Zafin is a banking software enterprise platform company that provides relationship-based pricing to banks and financial institutions.

The company has offices in Canada, USA, UK, Germany, United Arab Emirates, India, Malaysia, and South Africa.

==History==
The company is founded and led by Karim Somji in 2002.

In March 2020, Zafin announced the appointment of Venkataraman Balasubramanian to its senior leadership team as executive vice president and chief technology officer.

In early 2022, Zafin purchased Surrey, B.C.-based FinancialCAD Corp. (Fincad), a provider of derivatives valuation software, for $32.7 million USD. However, instead of integrating Fincad into its own platform, Zafin sold the business to New York-based financial analytics provider Numerix LLC in April 2023 for an undisclosed amount.
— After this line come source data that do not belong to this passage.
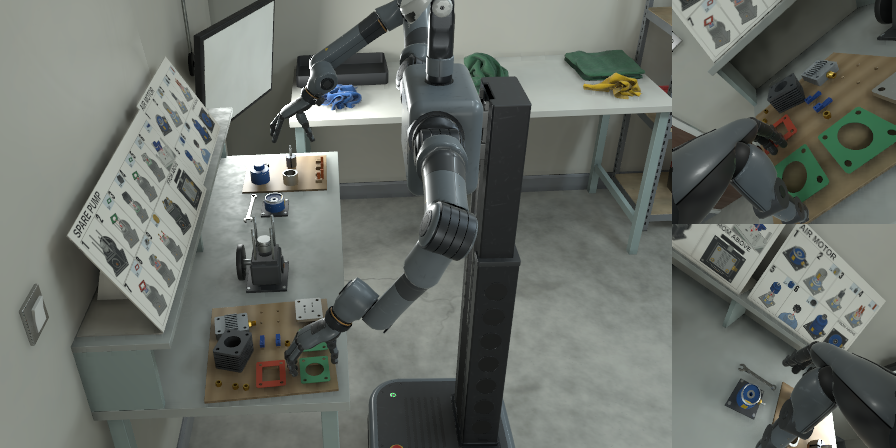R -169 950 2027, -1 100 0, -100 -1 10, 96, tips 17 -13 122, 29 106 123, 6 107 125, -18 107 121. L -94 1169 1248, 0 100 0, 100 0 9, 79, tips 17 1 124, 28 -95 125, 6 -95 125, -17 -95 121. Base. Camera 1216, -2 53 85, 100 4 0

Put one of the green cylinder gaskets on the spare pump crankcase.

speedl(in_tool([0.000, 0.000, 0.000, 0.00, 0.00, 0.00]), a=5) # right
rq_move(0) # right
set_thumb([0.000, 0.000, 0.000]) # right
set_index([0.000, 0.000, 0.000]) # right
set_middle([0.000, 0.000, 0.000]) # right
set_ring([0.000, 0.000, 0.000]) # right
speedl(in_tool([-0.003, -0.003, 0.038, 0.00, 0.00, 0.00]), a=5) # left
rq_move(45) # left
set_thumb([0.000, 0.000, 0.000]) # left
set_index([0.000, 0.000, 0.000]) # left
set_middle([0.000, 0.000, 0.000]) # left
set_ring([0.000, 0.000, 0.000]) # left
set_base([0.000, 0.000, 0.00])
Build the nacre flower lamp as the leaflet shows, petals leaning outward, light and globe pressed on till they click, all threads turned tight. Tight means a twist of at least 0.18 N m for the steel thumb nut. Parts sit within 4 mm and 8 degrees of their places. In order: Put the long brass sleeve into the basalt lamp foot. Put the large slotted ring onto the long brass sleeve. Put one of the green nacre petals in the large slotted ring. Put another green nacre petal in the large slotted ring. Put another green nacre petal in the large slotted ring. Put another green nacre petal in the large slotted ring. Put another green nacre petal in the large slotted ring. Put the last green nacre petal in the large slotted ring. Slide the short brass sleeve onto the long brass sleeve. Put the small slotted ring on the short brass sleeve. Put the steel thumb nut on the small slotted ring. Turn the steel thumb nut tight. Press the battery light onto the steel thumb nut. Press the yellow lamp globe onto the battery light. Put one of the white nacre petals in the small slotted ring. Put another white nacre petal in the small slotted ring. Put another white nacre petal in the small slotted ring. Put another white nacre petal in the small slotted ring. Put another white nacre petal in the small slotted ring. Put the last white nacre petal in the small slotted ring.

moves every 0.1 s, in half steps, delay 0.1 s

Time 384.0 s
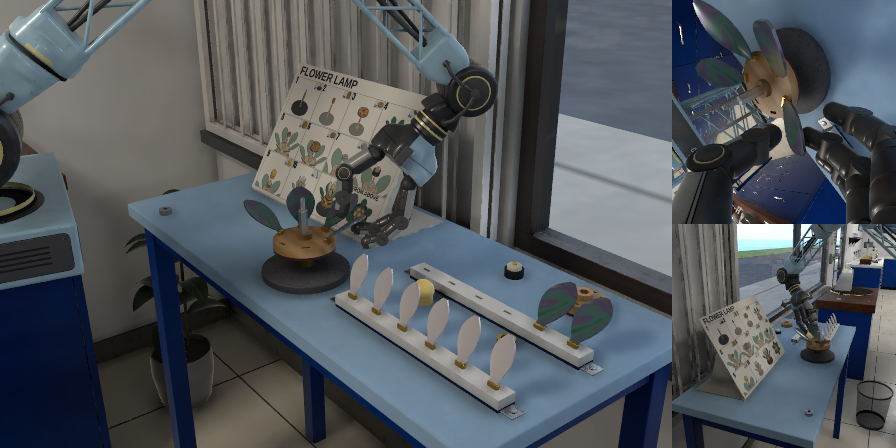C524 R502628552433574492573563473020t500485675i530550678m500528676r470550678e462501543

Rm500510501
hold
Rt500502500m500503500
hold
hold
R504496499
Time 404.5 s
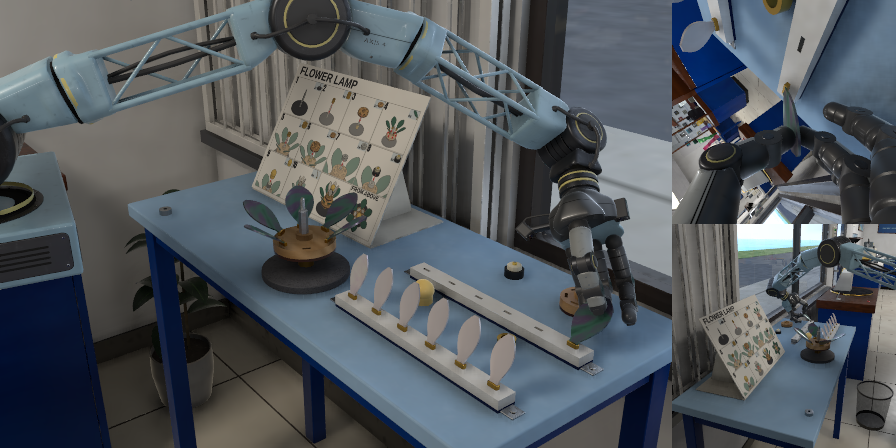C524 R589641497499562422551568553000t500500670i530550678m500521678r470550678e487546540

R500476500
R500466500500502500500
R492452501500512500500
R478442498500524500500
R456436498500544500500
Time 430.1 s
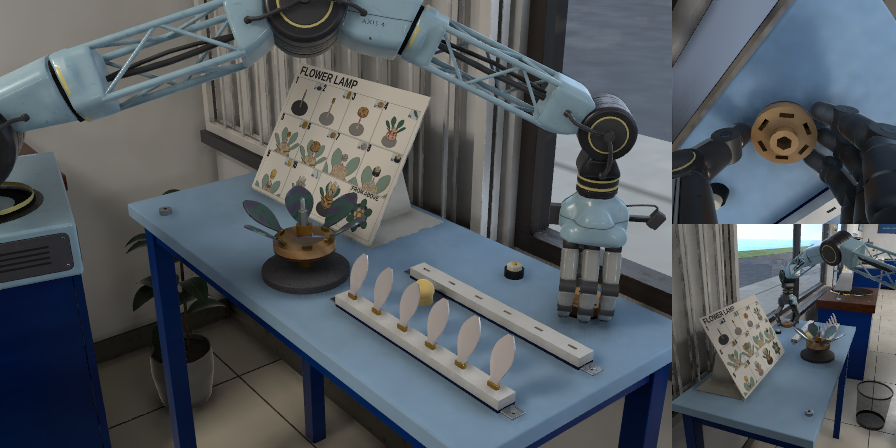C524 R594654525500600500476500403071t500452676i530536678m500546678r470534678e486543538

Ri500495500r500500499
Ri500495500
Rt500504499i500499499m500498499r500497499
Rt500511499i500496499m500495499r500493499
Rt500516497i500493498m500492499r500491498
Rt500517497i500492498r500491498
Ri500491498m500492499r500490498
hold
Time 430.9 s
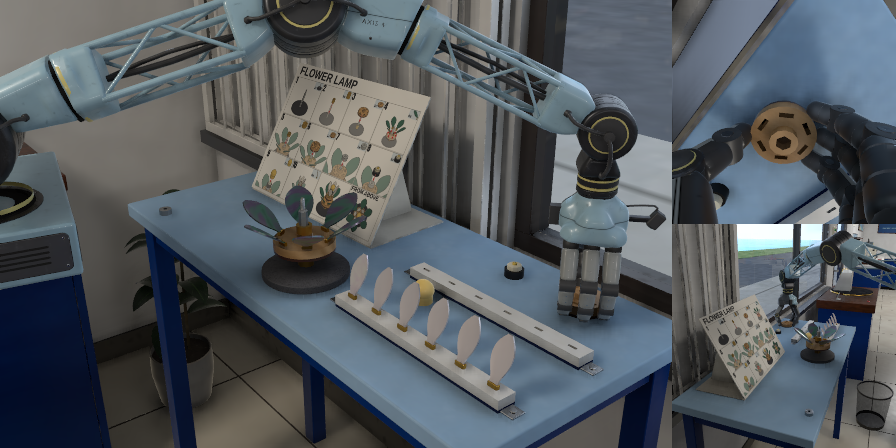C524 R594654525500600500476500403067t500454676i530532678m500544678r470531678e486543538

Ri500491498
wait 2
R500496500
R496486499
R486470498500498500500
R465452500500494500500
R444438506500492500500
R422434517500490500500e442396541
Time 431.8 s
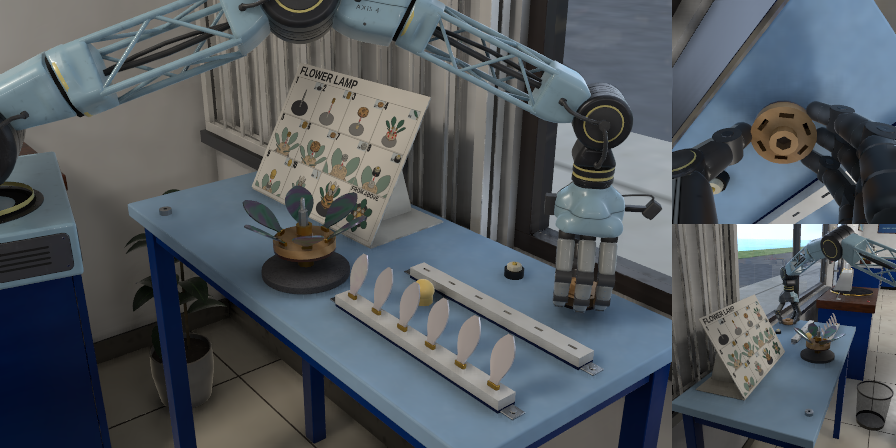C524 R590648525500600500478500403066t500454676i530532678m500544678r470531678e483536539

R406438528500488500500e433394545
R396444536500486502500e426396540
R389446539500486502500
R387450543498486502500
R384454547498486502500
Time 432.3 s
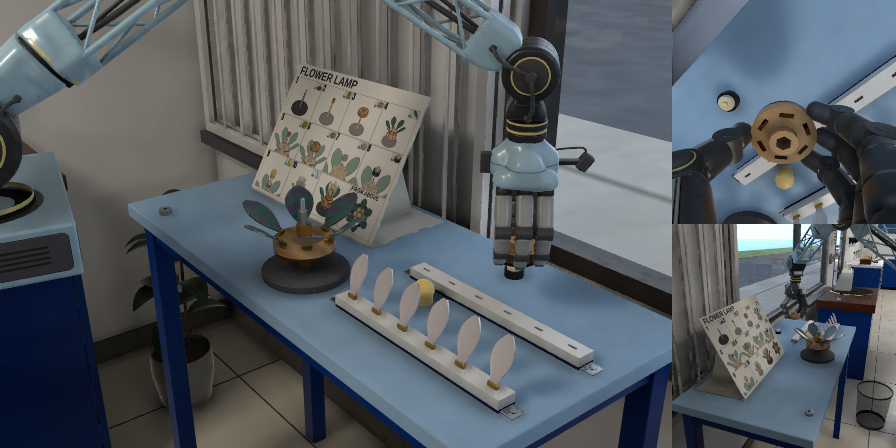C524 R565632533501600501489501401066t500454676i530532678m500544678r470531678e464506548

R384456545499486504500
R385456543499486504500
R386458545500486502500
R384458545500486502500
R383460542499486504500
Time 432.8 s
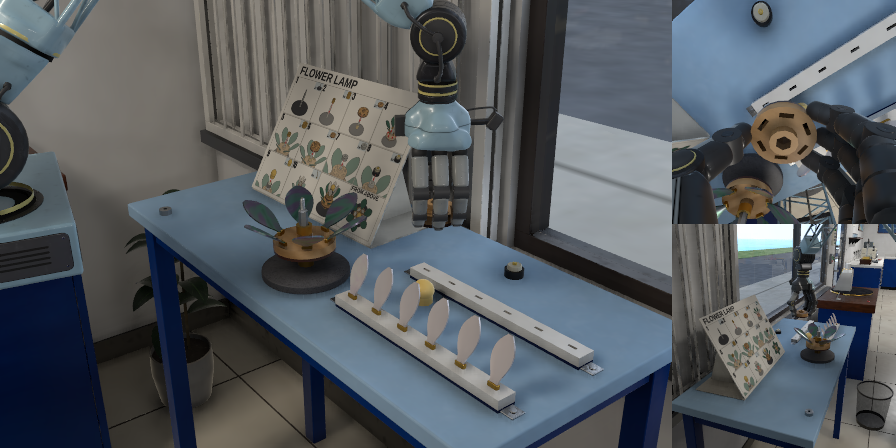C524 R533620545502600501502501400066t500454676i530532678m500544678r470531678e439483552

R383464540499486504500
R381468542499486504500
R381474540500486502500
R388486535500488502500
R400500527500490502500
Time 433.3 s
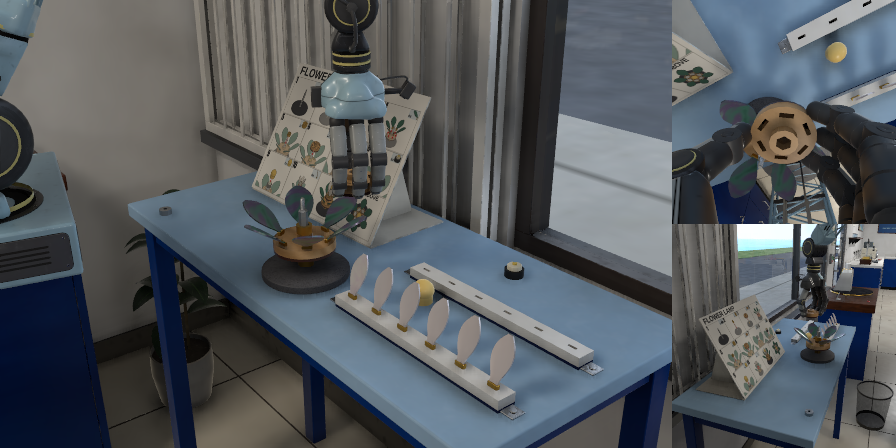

Nordic Capital has acquired a majority stake in Zafin. As part of the transaction, long-time investors Beedie Capital, Kayne Partners, and Vistara Growth have sold their stakes in the company. Beedie Capital first invested in Zafin in 2012, followed by Kayne Partners in 2014 and Vistara Growth in 2018.

==Clients==
The company's clients include banks and financial institutions such as Standard Chartered Bank, Bank of the West, CIMB, ZKB, Nedbank, HDFC Bank, National Bank of Abu Dhabi, and SEB.

==Awards==
Zafin won a Technology Award in 2007, courtesy of The Banker magazine, for Best Implementation in the Retail Banking Project category. The award represented the first implementation of miRevenue in a bank and was awarded for the retail banking implementation at HDFC Bank.

Zafin was recognized as one of the "Top 10 FinTech Companies to Watch" by American Banker in 2013.

Zafin was listed on the Deloitte Fast 50 and Deloitte Fast 500 lists in 2014. The company experienced 865% revenue growth over the previous five-year period

==Projects==
Zafin completed a customized pricing system for ZKB in 2008. The complexity of the integration, which resulted in allowing ZKB to perform relationship-based pricing for large customers in real time, was featured in an academic text, "Management von Integrationsprojekten: Konzeptionelle Grundlagen und Fallstudien aus fachlicher und IT-Sicht", edited by Dr. Robert Winter of the University of St. Gallen.

In October 2017, the company launched new fintech partner ecosystem to assist the banks with a one-stop origination platform.